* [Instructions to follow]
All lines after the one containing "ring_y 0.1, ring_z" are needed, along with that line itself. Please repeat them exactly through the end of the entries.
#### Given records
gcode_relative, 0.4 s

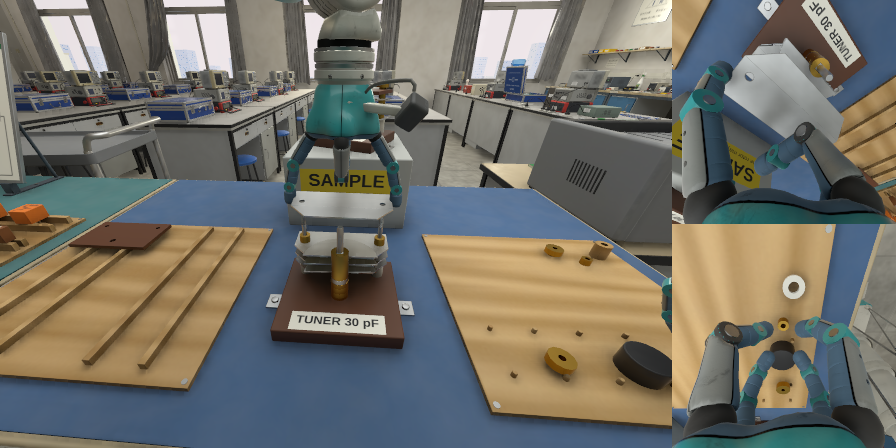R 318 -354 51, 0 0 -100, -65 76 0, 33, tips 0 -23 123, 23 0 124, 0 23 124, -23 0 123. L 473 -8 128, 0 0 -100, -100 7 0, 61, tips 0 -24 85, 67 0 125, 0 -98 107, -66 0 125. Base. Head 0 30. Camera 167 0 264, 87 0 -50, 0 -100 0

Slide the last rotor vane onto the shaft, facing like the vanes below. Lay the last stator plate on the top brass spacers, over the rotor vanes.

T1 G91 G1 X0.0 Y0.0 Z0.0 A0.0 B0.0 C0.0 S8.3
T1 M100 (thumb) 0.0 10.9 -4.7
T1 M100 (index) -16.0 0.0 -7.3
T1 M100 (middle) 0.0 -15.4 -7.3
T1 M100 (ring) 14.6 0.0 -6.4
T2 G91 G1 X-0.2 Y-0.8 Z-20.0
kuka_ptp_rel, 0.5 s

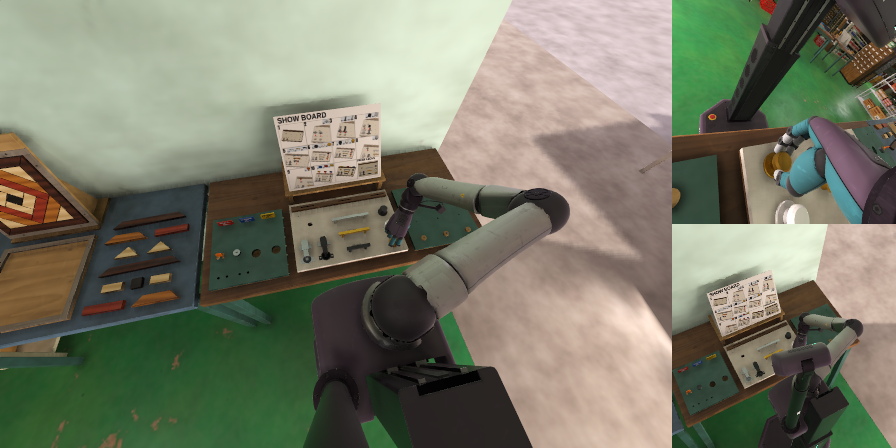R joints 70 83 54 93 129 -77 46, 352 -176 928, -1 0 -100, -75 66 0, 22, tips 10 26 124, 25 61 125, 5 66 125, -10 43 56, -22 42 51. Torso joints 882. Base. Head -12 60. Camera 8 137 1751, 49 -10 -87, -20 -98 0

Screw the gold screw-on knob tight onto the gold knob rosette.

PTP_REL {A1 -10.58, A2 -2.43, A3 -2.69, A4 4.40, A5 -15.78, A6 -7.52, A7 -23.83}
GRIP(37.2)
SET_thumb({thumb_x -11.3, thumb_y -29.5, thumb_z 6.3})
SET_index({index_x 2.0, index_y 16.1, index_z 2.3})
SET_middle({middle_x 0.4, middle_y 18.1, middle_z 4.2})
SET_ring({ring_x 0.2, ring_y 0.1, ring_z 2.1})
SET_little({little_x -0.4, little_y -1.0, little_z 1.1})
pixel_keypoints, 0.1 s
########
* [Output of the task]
SET_ring({ring_x 0.2, ring_y 0.1, ring_z 2.1})
SET_little({little_x -0.4, little_y -1.0, little_z 1.1})
pixel_keypoints, 0.1 s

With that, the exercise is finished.